遠くの他人事としてでなく、自分事に置き換えて。
写真集をどのように読んでいるかをたずねると、北極冒険家の荻田泰永さんは「自分事に置き換えて」と即答する。そして、植村直己さんが犬ぞりを率いて乱氷帯を越える写真を指さした。
「これなどははっきりと身に覚えがあり、他人事ではない(笑)」
そして犬ぞりはそのつなぎ方に地域差があるためエリアを特定でき、犬の数が多ければ、その地方に、エサとなるアザラシを効率よく仕留められるライフルが普及した後だとわかるという。このように、荻田さんは自身の経験と照らし、写真集を深く読み込んでいる。
「これはホッキョクグマを撃つための銛です」
古い写真に手を止める。
「15年ほど前、70歳くらいの老人に聞いたんです。俺のじいさんのころは、銛でホッキョクグマを倒していた、って」
犬に追われ、立ち上がったホッキョクグマの心臓をめがけ、肋骨の間を抜いて銛を撃つ――。
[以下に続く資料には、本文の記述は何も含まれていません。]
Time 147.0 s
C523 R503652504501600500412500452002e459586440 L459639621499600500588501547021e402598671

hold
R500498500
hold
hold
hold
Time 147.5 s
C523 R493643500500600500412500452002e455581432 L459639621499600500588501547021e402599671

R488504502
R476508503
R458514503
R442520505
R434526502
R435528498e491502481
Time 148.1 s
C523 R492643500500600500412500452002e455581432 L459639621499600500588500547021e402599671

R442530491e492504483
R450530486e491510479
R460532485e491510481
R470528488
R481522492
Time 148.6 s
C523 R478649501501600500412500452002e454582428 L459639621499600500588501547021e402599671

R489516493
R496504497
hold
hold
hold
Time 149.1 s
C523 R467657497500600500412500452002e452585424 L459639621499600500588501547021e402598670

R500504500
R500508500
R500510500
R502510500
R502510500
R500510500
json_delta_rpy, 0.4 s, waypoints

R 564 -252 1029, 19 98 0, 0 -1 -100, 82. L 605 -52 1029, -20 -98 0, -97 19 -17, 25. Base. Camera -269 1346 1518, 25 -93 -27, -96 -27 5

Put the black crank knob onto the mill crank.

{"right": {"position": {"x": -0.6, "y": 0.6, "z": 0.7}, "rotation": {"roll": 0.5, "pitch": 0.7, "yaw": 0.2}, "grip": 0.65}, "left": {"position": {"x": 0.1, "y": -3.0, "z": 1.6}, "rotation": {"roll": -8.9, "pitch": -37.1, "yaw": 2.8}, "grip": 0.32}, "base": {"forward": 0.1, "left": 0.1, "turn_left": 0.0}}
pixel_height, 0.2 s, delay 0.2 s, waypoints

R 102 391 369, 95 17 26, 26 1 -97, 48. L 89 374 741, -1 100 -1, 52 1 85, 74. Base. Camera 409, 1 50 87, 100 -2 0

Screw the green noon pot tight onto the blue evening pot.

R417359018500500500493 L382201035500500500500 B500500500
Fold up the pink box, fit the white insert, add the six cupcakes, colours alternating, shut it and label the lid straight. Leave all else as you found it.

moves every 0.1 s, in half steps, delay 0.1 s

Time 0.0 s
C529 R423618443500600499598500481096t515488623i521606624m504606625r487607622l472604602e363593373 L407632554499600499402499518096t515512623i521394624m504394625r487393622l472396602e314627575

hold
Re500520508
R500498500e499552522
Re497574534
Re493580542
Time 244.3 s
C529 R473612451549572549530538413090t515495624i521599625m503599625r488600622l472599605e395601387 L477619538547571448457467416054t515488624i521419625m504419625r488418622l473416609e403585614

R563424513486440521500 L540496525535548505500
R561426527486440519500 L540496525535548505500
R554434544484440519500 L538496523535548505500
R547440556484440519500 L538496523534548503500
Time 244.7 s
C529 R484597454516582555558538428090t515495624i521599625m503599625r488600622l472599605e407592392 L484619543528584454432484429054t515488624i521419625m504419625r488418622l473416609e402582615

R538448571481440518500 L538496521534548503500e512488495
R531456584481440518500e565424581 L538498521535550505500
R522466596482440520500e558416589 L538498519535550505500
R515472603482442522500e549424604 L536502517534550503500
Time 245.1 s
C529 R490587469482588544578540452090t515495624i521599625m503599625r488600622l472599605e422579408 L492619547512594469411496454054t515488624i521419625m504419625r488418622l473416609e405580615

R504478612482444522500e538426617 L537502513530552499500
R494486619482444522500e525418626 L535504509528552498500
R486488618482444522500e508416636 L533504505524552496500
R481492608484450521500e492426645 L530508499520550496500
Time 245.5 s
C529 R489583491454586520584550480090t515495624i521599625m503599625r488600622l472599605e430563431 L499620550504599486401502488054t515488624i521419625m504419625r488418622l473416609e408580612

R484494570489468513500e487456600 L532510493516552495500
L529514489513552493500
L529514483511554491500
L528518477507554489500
「ぼくは銃を持って冒険をしているので、彼らと出会っても比較的、落ち着いていられるのですが、銛ひとつでは……」
古い写真にこめられた思いを、彼の地を知る冒険家は、重く受け止めている。
野生動物:
物事を成し遂げる、鬼気迫る情熱に共感
『BEAR 火と水の国カムチャツカの生命』
「なんといっても、ワイドレンズで近距離から撮ったこの写真! この一枚を撮るためにヒグマを観察し、信頼関係を築き、徐々に距離をつめる……望遠レンズで撮った写真にはない重みがありますよね」
岡田 昇著 ¥5,400 1994年
情報センター出版局 94㌻ 27×37㎝
冒険:
冒険を繰り返すほど、重みが増す一冊
『HOMAGE TO NAOMI UEMURA 植村直己記念館』
「40年以上前の北極の様子……植村さんや先住民の装備や服装、氷の状態や風向き、強さなどに注目してます。植村さんが現地で誠実であったからこそ、北極の人々が今のぼくらを迎え入れてくれるのだと思います」
文藝春秋 ¥7,000 1991年 205㌻ 21.8×30.4㎝
野生動物:
白いオオカミ、その生態に迫る
『White Wolf: Living With an Arctic Legend』
「表紙の写真からして不思議。この後、どうするんだろう? ジャコウ牛の群れを追うシーンも印象的で、いつかこんな場面を見てみたいですね」
ジム・ブランデンバーグ著 $19.95 1988年 Northword Pr 160㌻ 31.8×24.8㎝
北極:
古の北極を知る、貴重な一冊
『ARCTIC VISIONS PICTURES FROM A VANISHED WORLD』
「植村さんより前、’60年代以前の北極が写された写真集。見慣れている地形が現われたり、犬ぞりのつなぎ方で撮影地を想像したり……飽きることがありません」
Fred Bruemmer著 $45(can) 2009年
Key Porter Books 279㌻ 29.2×28.6㎝
北極冒険家:荻田泰永さん
20年にわたり、北極で冒険を繰り返す。昨年出版した『考える脚』(KADOKAWA)が「梅棹忠夫・山と探検文学賞」を受賞。
※構成/麻生弘毅
◎紹介している本の書誌情報は、すべて発行当時のものとなります。